Quai des orfèvres, Henri-Georges Clouzot, 1947

Surtout, ce cinéma d’après-guerre s’identifia à une forme bien particulière, plus du tout poétique celle-là… et qu’on pourrait appeler le naturalisme. Un naturalisme d’origine littéraire, légué par Zola et par Simenon, auteurs-fétiches des scénaristes d’alors ; mais qui devint la parfaite expression cinématographique d’un air du temps. Seul le naturalisme, avec son mélange de pessimisme et d’idéalisme refoulé, pouvait convoquer les ombres de la France occupée (La Traversée de Paris de Claude Autant-Lara, 1956), ou décrire les pesanteurs d’une IVeme République déclinante (à travers l’ambitieuse série judiciaire d’André Cayatte). Réalisés par des hommes de gauche, de tels films s’attaquaient à des tabous bien réels, tout en limitant leurs audaces au terrain politique ; d’où la légitime impatience d’une jeune génération de cinéastes. Ceux-ci venaient pour la plupart d’une revue créée en 1951 (Cahiers du cinéma) : critiquant la tendance naturaliste de leurs aînés, ils lui opposèrent dans leurs textes (puis dans leurs films) un goût provocant du naturel…

 


La Traversée de Paris, Claude Autant-Lara, 1956


Jeanne Moreau dans Ascenseur pour l’échaffaud de Louis Malle, 1957

Les Quatre cent coups de François Truffaut (1959), A bout de souffle de Jean-Luc Godard (1960) furent les premiers jalons de cette “Nouvelle Vague”. Le tournage en extérieurs, la jeunesse et la spontanéité des interprètes en furent les grands principes. Mais ce renouveau des années soixante donna également naissance à un cinéma plus cérébral, plus stylisé : celui d’Alain Resnais, explorant les mécanismes de la mémoire et les représentations collectives (Hiroshima mon amour, 1959) ; celui d’Agnès Varda et de Jacques Demy, réinventant le documentaire ou la comédie musicale.

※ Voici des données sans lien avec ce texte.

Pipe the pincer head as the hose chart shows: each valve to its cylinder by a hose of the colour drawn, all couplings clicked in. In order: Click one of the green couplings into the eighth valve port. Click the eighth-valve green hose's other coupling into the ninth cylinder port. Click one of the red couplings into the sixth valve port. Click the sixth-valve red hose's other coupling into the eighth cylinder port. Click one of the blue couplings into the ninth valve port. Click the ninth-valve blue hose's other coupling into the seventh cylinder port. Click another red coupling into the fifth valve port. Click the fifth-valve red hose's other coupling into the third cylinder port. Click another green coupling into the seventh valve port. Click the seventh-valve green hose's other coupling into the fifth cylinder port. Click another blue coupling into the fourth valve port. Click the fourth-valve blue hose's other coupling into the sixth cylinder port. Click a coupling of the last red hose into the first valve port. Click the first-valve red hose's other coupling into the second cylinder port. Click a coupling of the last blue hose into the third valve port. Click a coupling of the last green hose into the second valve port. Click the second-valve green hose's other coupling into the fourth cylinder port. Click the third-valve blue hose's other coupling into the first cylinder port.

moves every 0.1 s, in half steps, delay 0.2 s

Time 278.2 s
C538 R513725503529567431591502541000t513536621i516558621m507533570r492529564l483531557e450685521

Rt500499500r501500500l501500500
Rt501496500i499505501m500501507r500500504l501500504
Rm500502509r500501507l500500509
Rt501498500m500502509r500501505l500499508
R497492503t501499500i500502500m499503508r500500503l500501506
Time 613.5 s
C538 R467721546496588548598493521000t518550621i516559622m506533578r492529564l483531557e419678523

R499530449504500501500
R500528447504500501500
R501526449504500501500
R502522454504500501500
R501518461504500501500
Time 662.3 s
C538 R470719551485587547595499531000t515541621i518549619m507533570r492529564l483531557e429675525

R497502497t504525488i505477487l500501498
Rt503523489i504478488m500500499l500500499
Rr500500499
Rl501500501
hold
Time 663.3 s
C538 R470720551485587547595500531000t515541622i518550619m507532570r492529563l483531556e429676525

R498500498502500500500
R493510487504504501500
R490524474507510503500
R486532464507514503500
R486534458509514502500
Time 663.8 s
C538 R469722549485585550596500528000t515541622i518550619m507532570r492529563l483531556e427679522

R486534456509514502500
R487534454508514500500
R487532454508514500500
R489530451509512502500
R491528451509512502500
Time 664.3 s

Les Quatre cent coups, François Truffaut,1959

 

A bout de souffle, Jean-Luc Godard, 1960  

A vrai dire, cette Nouvelle Vague (avec ses satellites) ne joua au box-office qu’un rôle éphémère. Son rayonnement n’en fut pas moins international, elle imposa pour longtemps sa “politique des auteurs” et des visages d’acteurs inoubliables : Jean-Paul Belmondo, Jeanne Moreau, Catherine Deneuve… Elle fit durablement école, en inspirant toute une gamme de traditions issues de ses pères fondateurs. C’est ainsi qu’on peut identifier une tradition Truffaut, faite de subjectivité romantique et d’épanchement affectif, et qu’ont brillamment représentée à chaque génération un Jean Eustache (Mes petites amoureuses, 1974), un Léos Carax (Boy Meets Girl, 1984), un Arnaud Desplechin (Comment je me suis disputé… ma vie sexuelle, 1996).

 

Mes petites amoureuses
Jean Eustache,1974
Boy Meets Girl
Léos Carax, 1984
Comment je me suis disputé…
Arnaud Desplechin, 1996

 
 

De même, il est facile de distinguer la postérité de Demy, dans le romanesque flamboyant que cultivent aujourd’hui André Téchiné ou Christophe Honoré… Pour autant, le fantôme du naturalisme a la peau dure. Au cœur de la Nouvelle Vague, il fut réincarné ironiquement par Claude Chabrol, déclinant ses chroniques bourgeoises dans un style glacé – que n’eussent pas désavoué les Clouzot ou les Duvivier de jadis.
 
 

 

                               La femme infidèle, Claude Chabrol, 1969

 

 

A  nos amours, Maurice Pialat, 1984

Le Genou de Claire, Eric Rohmer, 1970

Dans les années soixante-dix, il retrouva une vigueur inouïe chez Maurice Pialat, qui donna enfin son vrai sens au mot “tranche de vie” : un morceau de réalité brute, découpé à même la chair. Plus récemment, il s’est prolongé grâce à Jacques Doillon (Le Jeune Werther, 1993) ou Abdellatif Kechiche (L’Esquive, 2002), chroniqueurs d’une identité française en pleine recomposition.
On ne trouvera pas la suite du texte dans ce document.